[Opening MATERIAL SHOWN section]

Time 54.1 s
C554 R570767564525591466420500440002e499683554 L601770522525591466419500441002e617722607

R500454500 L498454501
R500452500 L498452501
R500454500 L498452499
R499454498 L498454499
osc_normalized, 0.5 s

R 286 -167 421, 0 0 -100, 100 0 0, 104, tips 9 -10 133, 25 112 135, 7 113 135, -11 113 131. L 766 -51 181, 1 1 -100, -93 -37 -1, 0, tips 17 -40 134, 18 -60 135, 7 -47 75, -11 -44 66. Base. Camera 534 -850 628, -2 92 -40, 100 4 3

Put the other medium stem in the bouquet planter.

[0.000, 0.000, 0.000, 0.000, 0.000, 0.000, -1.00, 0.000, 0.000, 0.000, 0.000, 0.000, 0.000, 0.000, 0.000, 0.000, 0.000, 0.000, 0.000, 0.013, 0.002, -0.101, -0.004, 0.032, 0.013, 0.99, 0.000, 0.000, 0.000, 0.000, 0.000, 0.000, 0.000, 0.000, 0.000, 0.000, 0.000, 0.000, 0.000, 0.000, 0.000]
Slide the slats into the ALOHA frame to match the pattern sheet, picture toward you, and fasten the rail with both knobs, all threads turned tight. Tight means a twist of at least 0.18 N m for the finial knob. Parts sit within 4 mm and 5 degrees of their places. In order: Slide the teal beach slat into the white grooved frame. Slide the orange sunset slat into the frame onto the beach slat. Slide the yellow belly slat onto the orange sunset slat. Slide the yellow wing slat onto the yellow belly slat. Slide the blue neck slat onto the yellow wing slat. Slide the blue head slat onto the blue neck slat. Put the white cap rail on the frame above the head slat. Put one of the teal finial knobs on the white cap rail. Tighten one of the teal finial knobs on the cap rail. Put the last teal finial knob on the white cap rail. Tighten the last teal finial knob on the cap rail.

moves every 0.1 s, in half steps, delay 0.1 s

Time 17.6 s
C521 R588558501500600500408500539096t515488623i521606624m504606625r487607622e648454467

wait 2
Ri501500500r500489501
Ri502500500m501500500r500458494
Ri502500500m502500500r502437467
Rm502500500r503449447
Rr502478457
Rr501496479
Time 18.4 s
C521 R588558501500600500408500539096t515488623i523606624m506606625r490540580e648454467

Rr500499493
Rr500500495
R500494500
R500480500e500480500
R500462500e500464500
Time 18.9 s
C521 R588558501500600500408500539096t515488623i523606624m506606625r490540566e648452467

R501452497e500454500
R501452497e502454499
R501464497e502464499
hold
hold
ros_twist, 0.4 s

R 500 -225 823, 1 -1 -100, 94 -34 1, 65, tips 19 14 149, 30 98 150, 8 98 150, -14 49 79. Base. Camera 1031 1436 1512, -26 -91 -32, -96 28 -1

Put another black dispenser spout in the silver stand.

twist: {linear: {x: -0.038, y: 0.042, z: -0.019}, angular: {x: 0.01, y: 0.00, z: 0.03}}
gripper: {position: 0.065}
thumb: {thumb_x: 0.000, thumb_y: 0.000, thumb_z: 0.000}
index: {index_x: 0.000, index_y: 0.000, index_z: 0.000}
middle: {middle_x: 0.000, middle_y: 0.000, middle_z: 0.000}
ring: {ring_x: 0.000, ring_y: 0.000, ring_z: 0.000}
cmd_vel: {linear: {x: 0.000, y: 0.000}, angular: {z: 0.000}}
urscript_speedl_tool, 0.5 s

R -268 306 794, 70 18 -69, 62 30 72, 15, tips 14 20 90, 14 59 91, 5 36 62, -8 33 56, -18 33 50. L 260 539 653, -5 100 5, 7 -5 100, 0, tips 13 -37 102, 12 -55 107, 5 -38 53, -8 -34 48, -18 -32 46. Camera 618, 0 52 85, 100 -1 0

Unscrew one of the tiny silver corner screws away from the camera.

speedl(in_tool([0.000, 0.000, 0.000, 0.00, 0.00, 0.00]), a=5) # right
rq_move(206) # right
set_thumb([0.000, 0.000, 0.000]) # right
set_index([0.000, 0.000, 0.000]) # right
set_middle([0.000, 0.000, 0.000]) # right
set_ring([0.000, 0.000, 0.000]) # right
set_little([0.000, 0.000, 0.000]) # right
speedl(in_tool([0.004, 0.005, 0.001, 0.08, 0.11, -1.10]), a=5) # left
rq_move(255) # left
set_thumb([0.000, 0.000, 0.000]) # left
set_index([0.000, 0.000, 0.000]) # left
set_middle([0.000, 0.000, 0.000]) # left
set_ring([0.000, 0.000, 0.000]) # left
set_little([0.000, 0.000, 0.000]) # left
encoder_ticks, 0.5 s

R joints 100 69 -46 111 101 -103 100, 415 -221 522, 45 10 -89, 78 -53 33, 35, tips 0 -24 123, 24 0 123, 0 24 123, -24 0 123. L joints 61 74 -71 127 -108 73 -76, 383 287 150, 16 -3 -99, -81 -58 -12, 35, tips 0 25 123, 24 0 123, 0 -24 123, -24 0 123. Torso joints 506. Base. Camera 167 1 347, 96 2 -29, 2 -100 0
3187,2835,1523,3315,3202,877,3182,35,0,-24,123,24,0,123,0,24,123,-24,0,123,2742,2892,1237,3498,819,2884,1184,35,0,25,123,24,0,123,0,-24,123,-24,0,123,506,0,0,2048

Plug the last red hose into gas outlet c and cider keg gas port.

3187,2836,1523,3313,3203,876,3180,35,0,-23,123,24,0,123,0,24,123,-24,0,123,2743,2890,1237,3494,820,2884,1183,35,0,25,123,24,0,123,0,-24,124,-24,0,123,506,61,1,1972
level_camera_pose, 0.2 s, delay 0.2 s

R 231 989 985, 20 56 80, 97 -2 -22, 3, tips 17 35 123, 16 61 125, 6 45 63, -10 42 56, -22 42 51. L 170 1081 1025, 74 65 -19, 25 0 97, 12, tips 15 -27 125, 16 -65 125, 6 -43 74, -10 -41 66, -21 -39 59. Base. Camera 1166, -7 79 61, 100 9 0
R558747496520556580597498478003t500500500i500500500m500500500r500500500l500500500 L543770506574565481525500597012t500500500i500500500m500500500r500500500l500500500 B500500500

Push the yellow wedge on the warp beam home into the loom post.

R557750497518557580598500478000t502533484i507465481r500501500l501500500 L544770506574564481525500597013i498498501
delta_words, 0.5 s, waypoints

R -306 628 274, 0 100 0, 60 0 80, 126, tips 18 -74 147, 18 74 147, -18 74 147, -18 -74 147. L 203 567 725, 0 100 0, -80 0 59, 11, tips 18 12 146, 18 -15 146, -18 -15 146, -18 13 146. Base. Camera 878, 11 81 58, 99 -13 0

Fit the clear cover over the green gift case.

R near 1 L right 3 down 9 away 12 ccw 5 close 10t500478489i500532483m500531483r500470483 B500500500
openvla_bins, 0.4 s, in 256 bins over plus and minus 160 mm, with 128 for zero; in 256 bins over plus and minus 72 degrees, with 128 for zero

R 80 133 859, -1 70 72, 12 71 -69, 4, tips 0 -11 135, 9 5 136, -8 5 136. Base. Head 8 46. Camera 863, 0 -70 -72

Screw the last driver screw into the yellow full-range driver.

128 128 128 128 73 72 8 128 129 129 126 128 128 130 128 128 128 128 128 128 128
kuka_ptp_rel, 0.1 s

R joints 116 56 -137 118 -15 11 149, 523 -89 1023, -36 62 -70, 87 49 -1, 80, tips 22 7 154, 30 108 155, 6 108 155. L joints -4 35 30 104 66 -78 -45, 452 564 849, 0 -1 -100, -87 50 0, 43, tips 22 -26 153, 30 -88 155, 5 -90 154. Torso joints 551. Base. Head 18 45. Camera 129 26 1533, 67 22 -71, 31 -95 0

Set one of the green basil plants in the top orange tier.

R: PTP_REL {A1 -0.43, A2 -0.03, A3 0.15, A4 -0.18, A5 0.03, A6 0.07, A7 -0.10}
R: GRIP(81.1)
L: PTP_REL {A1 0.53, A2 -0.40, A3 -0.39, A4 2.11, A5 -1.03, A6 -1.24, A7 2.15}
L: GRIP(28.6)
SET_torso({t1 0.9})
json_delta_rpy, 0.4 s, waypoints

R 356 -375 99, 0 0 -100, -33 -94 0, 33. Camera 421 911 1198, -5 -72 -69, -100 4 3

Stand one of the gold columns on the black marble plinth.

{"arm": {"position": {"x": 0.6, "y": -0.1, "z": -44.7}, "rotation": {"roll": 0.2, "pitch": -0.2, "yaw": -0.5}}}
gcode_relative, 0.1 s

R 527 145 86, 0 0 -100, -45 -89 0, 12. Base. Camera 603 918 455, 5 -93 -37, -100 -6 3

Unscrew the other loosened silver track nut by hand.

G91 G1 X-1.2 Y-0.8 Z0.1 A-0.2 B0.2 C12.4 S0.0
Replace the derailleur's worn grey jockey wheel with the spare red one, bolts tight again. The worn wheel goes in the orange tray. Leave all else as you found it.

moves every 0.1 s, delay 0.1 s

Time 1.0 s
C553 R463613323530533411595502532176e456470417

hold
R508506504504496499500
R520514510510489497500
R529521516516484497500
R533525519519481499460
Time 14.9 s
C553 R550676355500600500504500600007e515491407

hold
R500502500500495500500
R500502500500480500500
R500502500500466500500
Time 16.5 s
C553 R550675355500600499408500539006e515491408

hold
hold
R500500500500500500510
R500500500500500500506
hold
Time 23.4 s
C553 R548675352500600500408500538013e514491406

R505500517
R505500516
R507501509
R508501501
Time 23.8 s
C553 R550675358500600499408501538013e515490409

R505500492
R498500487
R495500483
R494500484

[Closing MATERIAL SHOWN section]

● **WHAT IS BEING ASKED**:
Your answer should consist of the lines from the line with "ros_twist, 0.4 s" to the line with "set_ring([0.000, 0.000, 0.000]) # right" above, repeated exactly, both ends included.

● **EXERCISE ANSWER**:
ros_twist, 0.4 s

R 500 -225 823, 1 -1 -100, 94 -34 1, 65, tips 19 14 149, 30 98 150, 8 98 150, -14 49 79. Base. Camera 1031 1436 1512, -26 -91 -32, -96 28 -1

Put another black dispenser spout in the silver stand.

twist: {linear: {x: -0.038, y: 0.042, z: -0.019}, angular: {x: 0.01, y: 0.00, z: 0.03}}
gripper: {position: 0.065}
thumb: {thumb_x: 0.000, thumb_y: 0.000, thumb_z: 0.000}
index: {index_x: 0.000, index_y: 0.000, index_z: 0.000}
middle: {middle_x: 0.000, middle_y: 0.000, middle_z: 0.000}
ring: {ring_x: 0.000, ring_y: 0.000, ring_z: 0.000}
cmd_vel: {linear: {x: 0.000, y: 0.000}, angular: {z: 0.000}}
urscript_speedl_tool, 0.5 s

R -268 306 794, 70 18 -69, 62 30 72, 15, tips 14 20 90, 14 59 91, 5 36 62, -8 33 56, -18 33 50. L 260 539 653, -5 100 5, 7 -5 100, 0, tips 13 -37 102, 12 -55 107, 5 -38 53, -8 -34 48, -18 -32 46. Camera 618, 0 52 85, 100 -1 0

Unscrew one of the tiny silver corner screws away from the camera.

speedl(in_tool([0.000, 0.000, 0.000, 0.00, 0.00, 0.00]), a=5) # right
rq_move(206) # right
set_thumb([0.000, 0.000, 0.000]) # right
set_index([0.000, 0.000, 0.000]) # right
set_middle([0.000, 0.000, 0.000]) # right
set_ring([0.000, 0.000, 0.000]) # right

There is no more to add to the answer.